Comment livrez-vous Nouvelles Bad sur votre projet?
Nous savons que l’expression « Ne pas tuer le messager» indique que la personne livrant les mauvaises nouvelles n’est pas la même personne responsable d’avoir causé les mauvaises nouvelles. De nos jours, le jour d’activité en tant que Chefs de projet, nous constatons que le destinataire de mauvaises nouvelles (gestionnaires, les intervenants du projet et les clients) oublie parfois cela et réagir de façon inappropriée.

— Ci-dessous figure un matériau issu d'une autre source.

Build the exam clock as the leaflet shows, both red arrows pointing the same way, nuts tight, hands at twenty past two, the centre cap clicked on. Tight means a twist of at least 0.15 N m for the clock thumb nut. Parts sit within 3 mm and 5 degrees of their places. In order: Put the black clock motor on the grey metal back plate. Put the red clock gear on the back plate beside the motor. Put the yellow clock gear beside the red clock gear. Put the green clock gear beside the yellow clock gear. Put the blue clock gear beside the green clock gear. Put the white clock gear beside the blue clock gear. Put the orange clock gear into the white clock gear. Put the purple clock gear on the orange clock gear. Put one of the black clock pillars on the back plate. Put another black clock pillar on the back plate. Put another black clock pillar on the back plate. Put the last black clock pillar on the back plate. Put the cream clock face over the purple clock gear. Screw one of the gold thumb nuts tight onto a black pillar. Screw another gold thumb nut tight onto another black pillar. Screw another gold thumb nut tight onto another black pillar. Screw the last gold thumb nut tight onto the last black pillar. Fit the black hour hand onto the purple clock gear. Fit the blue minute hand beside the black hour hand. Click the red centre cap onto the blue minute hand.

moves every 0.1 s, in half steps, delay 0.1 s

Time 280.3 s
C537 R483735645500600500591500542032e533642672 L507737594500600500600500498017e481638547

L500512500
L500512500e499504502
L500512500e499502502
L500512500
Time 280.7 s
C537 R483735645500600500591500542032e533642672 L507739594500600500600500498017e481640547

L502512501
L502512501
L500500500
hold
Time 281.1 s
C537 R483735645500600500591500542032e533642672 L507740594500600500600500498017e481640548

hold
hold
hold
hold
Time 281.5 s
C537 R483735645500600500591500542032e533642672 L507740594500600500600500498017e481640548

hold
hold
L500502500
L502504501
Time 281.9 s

C’est une donnée que le gestionnaire de projet est responsable de la réussite de leur projet. Cependant, il ya des événements qui surviennent qui peuvent être entièrement hors de contrôle de quiconque. Par exemple, des changements dans la gestion à un client pourrait introduire des retards, ou des nouvelles technologies est plus longue à mettre en œuvre que prévu.
Ajoutez à cela le rôle de la PM que la joue en tant que directeur des risques sur des questions de rapports qui ont le potentiel de se transformer en mauvaises nouvelles, et le messager peut se transformer en quelqu’un que personne n’aime à voir. Ce n’est pas une bonne position pour être po
Au fil des ans, j’ai vu trois différentes approches ont PMs utilisé pour donner de mauvaises nouvelles:
- La grenade – C’est là où le messager entre dans une salle bondée (généralement complète de cadres), fournit les mauvaises nouvelles avec toutes ses conséquences horribles sans aucun avertissement, et puis quitte. Ceci est totalement inacceptable, inefficace et non durable … surtout pour la carrière du PM.
- Le Silent Treatment – C’est là où le messager choisit de ne pas délivrer le message. Le raisonnement peut être qu’ils se sentent le problème va se résoudre, ou ils ne veulent pas faire face à l’activité ultérieure nécessaire pour résoudre la situation. Cette approche n’est pas recommandée.
- Le ballon d’essai – Cela a été la méthode la plus efficace que j’ai vu utilisé. Le messager répond avec un couple d’acteurs à la fois, exposant les faits de la situation avec un «laissez-moi passer quelque chose en vous » approche. Cela permet d’autres options à considérer, de plus amples informations à mettre en place (par exemple, davantage de ressources peuvent être disponibles que le PM ne savaient pas étaient disponibles) et d’artisanat du message final de se produire avant de l’introduire à l’ensemble du groupe. Le résultat est que le messager n’est pas seul, plusieurs options ont été envisagées, et les mauvaises nouvelles n’est pas sensationnel.
Fournir des mauvaises nouvelles au sujet de votre projet est une partie inévitable de notre travail en tant que Chefs de projet. Il prend la discrétion, la compétence et le bon jugement sur la façon d’exécuter efficacement les mauvaises nouvelles sans avoir à quitter un chemin de destruction derrière.